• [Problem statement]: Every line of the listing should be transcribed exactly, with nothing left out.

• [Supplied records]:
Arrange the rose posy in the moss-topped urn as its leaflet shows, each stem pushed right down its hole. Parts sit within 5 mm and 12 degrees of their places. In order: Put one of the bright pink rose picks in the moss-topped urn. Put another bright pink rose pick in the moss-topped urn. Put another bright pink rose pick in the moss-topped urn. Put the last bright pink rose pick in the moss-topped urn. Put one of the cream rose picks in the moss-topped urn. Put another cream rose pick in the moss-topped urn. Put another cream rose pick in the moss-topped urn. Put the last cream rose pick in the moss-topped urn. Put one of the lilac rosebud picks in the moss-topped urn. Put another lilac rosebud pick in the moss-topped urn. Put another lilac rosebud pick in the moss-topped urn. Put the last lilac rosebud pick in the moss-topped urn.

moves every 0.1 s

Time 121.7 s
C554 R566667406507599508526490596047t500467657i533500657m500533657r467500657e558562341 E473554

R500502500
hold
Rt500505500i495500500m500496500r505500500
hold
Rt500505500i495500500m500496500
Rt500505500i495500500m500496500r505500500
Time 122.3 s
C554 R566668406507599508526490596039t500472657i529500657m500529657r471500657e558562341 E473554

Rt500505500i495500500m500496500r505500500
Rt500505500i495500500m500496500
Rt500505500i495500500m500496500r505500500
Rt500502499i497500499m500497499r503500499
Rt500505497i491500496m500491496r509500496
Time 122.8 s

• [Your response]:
Arrange the rose posy in the moss-topped urn as its leaflet shows, each stem pushed right down its hole. Parts sit within 5 mm and 12 degrees of their places. In order: Put one of the bright pink rose picks in the moss-topped urn. Put another bright pink rose pick in the moss-topped urn. Put another bright pink rose pick in the moss-topped urn. Put the last bright pink rose pick in the moss-topped urn. Put one of the cream rose picks in the moss-topped urn. Put another cream rose pick in the moss-topped urn. Put another cream rose pick in the moss-topped urn. Put the last cream rose pick in the moss-topped urn. Put one of the lilac rosebud picks in the moss-topped urn. Put another lilac rosebud pick in the moss-topped urn. Put another lilac rosebud pick in the moss-topped urn. Put the last lilac rosebud pick in the moss-topped urn.

moves every 0.1 s

Time 121.7 s
C554 R566667406507599508526490596047t500467657i533500657m500533657r467500657e558562341 E473554

R500502500
hold
Rt500505500i495500500m500496500r505500500
hold
Rt500505500i495500500m500496500
Rt500505500i495500500m500496500r505500500
Time 122.3 s
C554 R566668406507599508526490596039t500472657i529500657m500529657r471500657e558562341 E473554

Rt500505500i495500500m500496500r505500500
Rt500505500i495500500m500496500
Rt500505500i495500500m500496500r505500500
Rt500502499i497500499m500497499r503500499
Rt500505497i491500496m500491496r509500496
Time 122.8 s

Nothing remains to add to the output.